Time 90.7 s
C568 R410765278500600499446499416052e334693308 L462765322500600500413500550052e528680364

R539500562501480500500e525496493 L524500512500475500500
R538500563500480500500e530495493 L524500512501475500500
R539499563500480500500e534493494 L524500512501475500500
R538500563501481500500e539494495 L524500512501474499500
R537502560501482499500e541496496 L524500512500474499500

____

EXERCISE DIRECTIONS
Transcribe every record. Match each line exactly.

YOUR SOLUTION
Time 90.7 s
C568 R410765278500600499446499416052e334693308 L462765322500600500413500550052e528680364

R539500562501480500500e525496493 L524500512500475500500
R538500563500480500500e530495493 L524500512501475500500
R539499563500480500500e534493494 L524500512501475500500
R538500563501481500500e539494495 L524500512501474499500
R537502560501482499500e541496496 L524500512500474499500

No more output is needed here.